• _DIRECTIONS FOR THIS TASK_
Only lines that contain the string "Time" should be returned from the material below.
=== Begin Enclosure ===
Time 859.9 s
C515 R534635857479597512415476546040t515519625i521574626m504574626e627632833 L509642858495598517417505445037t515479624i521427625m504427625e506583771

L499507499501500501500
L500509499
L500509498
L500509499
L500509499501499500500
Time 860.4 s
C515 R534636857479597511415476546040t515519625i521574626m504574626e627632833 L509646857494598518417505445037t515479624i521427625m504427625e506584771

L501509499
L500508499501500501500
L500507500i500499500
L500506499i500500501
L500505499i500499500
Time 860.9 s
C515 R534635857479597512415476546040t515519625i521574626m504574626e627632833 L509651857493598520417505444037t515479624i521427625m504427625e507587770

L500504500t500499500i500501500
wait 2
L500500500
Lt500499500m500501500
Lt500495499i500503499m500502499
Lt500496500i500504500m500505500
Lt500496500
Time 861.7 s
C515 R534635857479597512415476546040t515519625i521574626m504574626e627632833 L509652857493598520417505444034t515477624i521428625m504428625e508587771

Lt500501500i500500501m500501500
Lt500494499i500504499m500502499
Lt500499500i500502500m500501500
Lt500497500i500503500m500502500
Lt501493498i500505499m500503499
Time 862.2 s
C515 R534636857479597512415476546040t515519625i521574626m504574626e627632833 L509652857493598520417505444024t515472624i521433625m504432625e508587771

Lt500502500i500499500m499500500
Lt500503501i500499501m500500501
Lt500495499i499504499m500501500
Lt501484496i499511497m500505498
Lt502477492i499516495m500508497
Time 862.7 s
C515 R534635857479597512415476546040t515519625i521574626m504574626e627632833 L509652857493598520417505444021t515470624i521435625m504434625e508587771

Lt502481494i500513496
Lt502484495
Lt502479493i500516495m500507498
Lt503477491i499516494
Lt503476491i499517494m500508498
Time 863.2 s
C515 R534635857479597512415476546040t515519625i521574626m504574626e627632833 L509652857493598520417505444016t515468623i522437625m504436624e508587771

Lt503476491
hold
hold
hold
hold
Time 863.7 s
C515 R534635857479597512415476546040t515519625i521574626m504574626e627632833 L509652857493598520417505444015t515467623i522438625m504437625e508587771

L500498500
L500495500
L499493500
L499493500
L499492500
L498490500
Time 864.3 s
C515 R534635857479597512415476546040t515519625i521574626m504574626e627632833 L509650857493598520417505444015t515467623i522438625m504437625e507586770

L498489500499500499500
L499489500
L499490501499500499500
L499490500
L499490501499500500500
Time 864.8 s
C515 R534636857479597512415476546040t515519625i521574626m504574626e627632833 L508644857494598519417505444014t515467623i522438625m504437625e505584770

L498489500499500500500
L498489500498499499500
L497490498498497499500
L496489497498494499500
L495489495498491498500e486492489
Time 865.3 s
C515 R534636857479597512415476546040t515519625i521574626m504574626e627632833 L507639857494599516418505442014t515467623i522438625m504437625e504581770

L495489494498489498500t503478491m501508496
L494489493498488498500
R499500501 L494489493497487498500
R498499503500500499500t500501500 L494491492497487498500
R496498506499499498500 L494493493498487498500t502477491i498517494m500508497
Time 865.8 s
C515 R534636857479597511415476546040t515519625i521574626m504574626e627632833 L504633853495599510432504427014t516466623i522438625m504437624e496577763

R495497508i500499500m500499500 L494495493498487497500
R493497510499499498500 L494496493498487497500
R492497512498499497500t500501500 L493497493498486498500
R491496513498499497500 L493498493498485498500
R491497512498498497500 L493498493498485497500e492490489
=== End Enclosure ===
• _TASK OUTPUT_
Time 859.9 s
Time 860.4 s
Time 860.9 s
Time 861.7 s
Time 862.2 s
Time 862.7 s
Time 863.2 s
Time 863.7 s
Time 864.3 s
Time 864.8 s
Time 865.3 s
Time 865.8 s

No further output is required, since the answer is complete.